They say it’s not smart to place all your eggs in one basket, this is particularly true when it comes to your investments too.  Just like it is not necessarily wise to pump all your cash into just one investment, it could also be foolish to keep all of your investments in the same country. What happens if the country housing your investments hit a wobble, much like Greece recently did, and you are left with your life’s saving being worthless?

Luckily, you have options and you can hedge your bets. Regardless of where in the world your home country is, or where you hold residentship, you can still split up your investment portfolio and invest in more than one country simultaneously.

This is where offshore investments come in

When we say offshore investing, we are talking about the act of taking strategic advantage of benefits offered by another country or countries, by investing in their organisations, assets or currency.  Before you are able to invest in another country’s assets, you need to convert your Rands into that country’s currency. To do this, the South African legislation dictates that you need a tax clearance certificate from the Reserve Bank (unless you are investing less than R1 million per year, in which case you are exempt from this requirement).

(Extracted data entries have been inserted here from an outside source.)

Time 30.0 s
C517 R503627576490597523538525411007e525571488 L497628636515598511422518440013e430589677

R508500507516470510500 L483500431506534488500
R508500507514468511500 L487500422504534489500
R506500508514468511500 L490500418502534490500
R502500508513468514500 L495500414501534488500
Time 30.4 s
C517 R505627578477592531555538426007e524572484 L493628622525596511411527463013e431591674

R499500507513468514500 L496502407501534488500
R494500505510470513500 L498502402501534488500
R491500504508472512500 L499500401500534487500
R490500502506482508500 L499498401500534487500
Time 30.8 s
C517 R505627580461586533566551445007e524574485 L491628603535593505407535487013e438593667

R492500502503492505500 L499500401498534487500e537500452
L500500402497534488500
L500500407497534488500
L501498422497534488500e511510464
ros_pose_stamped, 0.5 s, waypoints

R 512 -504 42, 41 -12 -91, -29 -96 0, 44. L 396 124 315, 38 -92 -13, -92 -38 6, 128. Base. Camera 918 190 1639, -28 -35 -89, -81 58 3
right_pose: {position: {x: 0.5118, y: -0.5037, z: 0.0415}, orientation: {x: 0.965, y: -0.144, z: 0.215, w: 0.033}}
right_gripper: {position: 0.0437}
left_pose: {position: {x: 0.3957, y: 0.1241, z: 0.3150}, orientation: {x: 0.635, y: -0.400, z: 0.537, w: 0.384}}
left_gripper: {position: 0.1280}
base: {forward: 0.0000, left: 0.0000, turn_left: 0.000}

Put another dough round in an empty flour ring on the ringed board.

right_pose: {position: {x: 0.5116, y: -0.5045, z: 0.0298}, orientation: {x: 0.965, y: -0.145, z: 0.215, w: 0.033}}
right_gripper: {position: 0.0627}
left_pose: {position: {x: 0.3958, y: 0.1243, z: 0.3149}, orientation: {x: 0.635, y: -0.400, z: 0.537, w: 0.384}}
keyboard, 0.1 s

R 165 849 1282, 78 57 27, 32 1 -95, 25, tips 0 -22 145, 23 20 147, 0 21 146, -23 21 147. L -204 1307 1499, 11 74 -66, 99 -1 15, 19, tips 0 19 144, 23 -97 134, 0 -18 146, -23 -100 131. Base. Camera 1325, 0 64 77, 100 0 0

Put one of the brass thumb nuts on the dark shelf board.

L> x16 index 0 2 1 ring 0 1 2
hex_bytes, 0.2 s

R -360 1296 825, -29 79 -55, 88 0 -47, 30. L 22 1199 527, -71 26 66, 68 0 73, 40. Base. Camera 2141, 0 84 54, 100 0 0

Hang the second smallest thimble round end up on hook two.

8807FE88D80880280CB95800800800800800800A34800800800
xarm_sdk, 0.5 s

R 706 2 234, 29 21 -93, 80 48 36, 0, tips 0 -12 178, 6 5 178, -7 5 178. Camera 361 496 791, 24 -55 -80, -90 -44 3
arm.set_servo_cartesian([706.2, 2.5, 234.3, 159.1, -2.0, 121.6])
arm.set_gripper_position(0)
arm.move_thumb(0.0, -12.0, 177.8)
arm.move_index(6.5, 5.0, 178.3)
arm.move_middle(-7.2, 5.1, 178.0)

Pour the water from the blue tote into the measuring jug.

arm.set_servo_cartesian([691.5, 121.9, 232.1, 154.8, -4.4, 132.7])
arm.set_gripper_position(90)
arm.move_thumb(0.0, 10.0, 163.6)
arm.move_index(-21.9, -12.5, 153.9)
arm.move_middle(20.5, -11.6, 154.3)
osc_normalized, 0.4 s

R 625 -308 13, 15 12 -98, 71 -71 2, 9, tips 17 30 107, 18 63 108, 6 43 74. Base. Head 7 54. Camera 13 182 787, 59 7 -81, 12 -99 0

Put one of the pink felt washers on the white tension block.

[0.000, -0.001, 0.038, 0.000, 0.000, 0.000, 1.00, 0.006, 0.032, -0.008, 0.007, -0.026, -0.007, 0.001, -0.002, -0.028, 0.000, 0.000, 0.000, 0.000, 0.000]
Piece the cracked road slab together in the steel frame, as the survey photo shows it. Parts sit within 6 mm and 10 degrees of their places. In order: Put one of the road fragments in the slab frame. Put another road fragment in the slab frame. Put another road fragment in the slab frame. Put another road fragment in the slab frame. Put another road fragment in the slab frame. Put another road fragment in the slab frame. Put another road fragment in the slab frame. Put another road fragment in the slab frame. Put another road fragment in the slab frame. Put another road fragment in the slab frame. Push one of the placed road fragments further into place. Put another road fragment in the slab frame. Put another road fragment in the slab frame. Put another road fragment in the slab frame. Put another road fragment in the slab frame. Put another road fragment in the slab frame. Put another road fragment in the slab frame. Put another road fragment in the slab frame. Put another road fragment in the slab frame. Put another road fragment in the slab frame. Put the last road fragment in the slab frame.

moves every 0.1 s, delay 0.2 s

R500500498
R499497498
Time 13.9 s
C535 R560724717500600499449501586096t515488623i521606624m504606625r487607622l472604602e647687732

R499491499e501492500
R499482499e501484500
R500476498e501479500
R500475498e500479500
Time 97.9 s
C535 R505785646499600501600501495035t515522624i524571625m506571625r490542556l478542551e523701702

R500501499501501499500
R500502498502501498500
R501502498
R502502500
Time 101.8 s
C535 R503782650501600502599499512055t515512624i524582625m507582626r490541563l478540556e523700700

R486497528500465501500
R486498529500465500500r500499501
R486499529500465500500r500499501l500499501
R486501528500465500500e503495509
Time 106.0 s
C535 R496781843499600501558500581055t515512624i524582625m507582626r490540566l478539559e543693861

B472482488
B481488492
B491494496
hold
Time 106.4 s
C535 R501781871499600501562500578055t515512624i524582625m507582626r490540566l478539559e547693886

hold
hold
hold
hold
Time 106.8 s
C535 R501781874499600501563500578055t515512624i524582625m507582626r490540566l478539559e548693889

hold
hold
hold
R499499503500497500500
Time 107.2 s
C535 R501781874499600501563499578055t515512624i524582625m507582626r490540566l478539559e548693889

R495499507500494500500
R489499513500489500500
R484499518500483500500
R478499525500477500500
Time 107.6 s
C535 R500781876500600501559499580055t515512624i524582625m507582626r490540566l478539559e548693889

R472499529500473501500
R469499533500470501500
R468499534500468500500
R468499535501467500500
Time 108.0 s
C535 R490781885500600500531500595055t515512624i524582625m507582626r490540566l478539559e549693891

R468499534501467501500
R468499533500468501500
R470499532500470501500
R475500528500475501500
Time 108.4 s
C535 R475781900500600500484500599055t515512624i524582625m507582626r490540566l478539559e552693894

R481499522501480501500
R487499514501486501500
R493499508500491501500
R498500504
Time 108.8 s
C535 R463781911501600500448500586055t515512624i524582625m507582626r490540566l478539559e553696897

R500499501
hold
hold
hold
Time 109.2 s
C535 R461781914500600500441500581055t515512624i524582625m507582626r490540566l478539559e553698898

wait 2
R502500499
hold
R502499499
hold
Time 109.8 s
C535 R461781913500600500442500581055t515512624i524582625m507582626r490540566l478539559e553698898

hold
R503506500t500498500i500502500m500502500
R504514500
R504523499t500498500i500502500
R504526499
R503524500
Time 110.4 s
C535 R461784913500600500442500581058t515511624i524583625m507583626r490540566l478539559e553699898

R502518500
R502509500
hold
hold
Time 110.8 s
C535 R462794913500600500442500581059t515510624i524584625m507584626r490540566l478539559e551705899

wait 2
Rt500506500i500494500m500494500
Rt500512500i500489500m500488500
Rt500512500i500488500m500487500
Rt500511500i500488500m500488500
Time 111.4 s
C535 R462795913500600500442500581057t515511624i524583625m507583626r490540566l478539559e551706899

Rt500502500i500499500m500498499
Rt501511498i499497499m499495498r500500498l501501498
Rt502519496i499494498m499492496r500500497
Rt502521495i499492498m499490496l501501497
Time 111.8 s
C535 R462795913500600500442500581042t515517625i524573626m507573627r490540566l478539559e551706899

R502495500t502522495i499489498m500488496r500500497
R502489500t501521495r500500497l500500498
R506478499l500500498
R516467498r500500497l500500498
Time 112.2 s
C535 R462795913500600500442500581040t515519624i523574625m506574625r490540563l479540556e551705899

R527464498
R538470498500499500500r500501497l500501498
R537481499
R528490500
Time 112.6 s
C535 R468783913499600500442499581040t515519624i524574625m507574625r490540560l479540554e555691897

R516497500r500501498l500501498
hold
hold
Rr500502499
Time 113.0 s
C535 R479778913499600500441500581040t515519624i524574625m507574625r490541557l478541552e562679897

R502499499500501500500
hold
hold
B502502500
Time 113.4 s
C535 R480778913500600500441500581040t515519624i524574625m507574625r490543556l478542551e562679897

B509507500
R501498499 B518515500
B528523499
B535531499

Is offshore investing for you?

These types of questions are always tricky to answer as investments always carry some degree of risk. That said, understanding the following advantages and disadvantages might help you decide.

Offshore investments are great because:

  • Tax reduction: many countries offer tax incentives to foreign investors
  • Asset protection: when you have assets overseas, they are often protected which means that organisations within your home country cannot cease them
  • Confidentiality: tying in with the advantage of asset protection, some countries offer foreign investors complete confidentiality regarding their investment portfolios and income gained therefrom
  • Diversification: like we mentioned right at the start, it is always wise to hedge your bets, making sure that even if the local investments you have don’t perform well, you still have a chance at your offshore investments making money.

Before you transfer money into an offshore investment, take these cons into account:

  • Cost: there are costs involved in setting up offshore accounts
  • Changing tax laws: tax laws are constantly being changed internationally and if tax reduction is part of the driving force behind why you are making offshore investments, then it’s best to do research regarding these.

In recent years, some South African investors who took the risk and invested offshore have seen amazing returns of up to 35% and with the Rand forecasted to depreciate more, it is certainly worthwhile to consider all your options.